Accountable Care Organizations may not ultimately keep that name, but experts say the concept of organizing providers and payers into a network striving for higher quality and more efficient care is destined to become a reality fairly soon.
At the 2010 National Accountable Care Organization Summit in Washington, D.C., healthcare officials agreed that the current form of fee-for-service healthcare has played itself out under the crushing escalation of healthcare costs. And they said ACOs are the new way to go.
Steven Lieberman of Lieberman Consulting, a visiting scholar with the Engelberg Center at the Brookings Institution who has had experience over the last few years working on five pilot ACOs, is optimistic that they will take hold.
"I think that ACOs have hopefully hit the right balance of having a core set of key features but allowing for enormous variation at local sites," he told attendees of the summit.
"ACOs should become a pathway to begin a fundamental shift from fee-for-service and its fragmented services and perverse payment methods to aligned incentives that focus on population health and accountable care," he said.
A study by the California HealthCare Foundation says large, well-organized, multi-specialty practices are poised to take healthcare costs and quality to a new level through ACOs.
The study compared the costs and quality of care delivered to fee-for-service Medicare beneficiaries in 22 healthcare markets by physicians in small group practices to those in multi-specialty groups of 250 to 13,000 physicians.
The study revealed that large, multi-specialty group practices improved the quality of care by 5 percent to 15 percent with a 3.6 percent ($272) lower annual cost per patient.
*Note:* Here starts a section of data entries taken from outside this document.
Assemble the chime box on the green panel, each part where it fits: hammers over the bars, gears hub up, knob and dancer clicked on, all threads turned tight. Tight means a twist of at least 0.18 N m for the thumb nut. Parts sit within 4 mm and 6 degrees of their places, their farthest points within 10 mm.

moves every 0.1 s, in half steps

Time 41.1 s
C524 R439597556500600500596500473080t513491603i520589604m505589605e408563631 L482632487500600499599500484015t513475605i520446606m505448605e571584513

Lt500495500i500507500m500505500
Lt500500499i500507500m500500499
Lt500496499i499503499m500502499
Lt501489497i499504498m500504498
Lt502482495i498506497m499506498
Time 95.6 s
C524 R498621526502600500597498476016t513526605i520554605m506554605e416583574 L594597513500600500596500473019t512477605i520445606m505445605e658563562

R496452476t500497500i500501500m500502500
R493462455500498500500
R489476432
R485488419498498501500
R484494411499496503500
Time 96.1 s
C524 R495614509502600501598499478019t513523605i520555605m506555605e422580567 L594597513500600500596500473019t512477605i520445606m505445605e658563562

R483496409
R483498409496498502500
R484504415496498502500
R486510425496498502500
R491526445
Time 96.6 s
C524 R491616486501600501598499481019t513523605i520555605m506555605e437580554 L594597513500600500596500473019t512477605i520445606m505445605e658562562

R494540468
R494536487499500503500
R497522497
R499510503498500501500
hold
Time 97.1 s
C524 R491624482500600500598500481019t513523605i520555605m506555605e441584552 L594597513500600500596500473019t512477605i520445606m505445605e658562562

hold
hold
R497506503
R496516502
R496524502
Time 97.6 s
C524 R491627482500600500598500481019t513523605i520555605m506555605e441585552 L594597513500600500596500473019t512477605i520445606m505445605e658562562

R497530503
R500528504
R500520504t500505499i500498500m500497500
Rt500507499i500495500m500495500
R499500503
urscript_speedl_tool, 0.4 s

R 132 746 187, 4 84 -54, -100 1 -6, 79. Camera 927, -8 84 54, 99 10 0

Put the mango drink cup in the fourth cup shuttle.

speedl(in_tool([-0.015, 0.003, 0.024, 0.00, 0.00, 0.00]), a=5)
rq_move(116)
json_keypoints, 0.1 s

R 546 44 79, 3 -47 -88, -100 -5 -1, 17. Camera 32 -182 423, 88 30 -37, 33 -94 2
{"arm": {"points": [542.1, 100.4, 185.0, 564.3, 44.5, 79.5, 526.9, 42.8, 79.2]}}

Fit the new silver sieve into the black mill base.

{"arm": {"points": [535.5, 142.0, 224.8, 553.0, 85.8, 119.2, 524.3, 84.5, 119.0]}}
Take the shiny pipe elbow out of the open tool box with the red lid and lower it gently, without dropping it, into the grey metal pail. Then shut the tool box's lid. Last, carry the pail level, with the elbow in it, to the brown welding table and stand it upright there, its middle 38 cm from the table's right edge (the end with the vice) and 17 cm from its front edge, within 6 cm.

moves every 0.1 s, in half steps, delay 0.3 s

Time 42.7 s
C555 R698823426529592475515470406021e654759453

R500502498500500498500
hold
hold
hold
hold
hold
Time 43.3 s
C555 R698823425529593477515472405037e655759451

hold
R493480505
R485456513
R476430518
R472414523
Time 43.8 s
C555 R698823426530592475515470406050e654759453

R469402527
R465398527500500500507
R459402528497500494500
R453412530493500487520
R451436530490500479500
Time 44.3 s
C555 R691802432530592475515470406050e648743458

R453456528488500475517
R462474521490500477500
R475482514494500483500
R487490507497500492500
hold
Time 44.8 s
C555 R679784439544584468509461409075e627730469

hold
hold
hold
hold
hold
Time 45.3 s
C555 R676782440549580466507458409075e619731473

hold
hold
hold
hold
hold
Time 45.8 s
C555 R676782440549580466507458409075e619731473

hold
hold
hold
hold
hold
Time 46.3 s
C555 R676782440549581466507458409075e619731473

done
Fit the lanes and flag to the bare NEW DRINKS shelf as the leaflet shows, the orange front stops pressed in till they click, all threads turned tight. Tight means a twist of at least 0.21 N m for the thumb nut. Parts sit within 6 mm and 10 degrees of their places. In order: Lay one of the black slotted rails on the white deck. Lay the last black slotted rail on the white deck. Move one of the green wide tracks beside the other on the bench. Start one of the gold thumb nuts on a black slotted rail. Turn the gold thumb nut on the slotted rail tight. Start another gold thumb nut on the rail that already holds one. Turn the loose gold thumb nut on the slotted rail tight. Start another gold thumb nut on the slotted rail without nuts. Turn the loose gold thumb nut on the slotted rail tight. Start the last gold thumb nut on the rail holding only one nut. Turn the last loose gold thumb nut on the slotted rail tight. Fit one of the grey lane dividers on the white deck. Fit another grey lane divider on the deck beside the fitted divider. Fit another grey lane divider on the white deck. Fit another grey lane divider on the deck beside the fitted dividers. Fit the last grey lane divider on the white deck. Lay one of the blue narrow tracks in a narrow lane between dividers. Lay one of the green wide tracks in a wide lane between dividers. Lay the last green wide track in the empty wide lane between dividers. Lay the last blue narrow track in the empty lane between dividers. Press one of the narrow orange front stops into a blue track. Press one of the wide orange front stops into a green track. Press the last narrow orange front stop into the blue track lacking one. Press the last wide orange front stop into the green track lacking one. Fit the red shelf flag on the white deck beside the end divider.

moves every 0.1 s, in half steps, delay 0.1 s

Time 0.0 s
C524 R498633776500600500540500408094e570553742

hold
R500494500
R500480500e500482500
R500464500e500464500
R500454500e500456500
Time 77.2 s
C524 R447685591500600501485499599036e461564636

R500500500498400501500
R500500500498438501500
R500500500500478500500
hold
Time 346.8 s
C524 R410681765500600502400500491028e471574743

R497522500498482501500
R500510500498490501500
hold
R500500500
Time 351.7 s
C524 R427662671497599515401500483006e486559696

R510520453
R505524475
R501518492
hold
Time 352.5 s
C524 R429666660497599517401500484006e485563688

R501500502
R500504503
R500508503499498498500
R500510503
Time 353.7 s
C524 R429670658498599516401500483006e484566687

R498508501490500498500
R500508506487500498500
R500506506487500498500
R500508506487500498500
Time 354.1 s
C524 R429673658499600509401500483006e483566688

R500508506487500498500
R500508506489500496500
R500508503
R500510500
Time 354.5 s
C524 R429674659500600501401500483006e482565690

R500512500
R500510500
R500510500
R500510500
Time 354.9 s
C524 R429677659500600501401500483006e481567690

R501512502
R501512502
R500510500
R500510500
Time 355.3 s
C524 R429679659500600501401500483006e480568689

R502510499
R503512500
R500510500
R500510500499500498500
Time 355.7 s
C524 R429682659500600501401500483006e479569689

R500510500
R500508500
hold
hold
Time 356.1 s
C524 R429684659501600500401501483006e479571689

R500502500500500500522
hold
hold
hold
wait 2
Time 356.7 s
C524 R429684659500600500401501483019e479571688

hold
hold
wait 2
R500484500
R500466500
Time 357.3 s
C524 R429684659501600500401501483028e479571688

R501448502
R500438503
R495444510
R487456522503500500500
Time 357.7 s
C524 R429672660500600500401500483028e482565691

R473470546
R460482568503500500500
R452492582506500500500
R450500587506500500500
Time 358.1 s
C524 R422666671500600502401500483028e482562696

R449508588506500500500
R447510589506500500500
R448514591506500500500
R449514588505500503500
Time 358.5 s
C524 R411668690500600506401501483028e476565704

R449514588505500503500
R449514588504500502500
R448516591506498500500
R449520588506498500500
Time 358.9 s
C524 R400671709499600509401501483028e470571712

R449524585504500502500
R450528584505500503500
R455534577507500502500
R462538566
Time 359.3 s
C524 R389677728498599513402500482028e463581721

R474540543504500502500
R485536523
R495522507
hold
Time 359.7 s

While the Medicare cost savings were relatively small, the study found that if all physicians performed at this level, the Medicare program could yield $15 billion per year in savings.
The findings support the argument that large, multi-specialty group practices with infrastructure already in place are well positioned to serve as ACOs
William Weeks, MD, of the Dartmouth Institute for Health Policy and Clinical Practice and lead researcher of the study, said, "Given where healthcare is headed with healthcare reform, it makes sense that large group practices begin to participate in accountable care models."
On a smaller scale, patient-centered medical homes are gaining momentum and could lay the foundation for ACOs, according to said Matt Adamson, vice president of medical home initiatives for MEDecision, a Wayne, Pa.-based provider of collaborative healthcare management solutions.
“You can have a medical home without an ACO, but you can’t have an ACO without a medical home,” he said.
One California medical group achieved PCMH status from the National Committee for Quality Assurance this year. The St. Joseph Heritage Medical Group concluded its yearlong journey in March.
St. Joseph officials said they decided to seek medical home status after the topic was featured in professional journals and publications and backed by primary care in general.
Officials said they weren’t yet sure of the financial implications, but have seen more efficient, coordinated and cost-effective care since the transition. They also believe the PCMH status is a selling point for patients.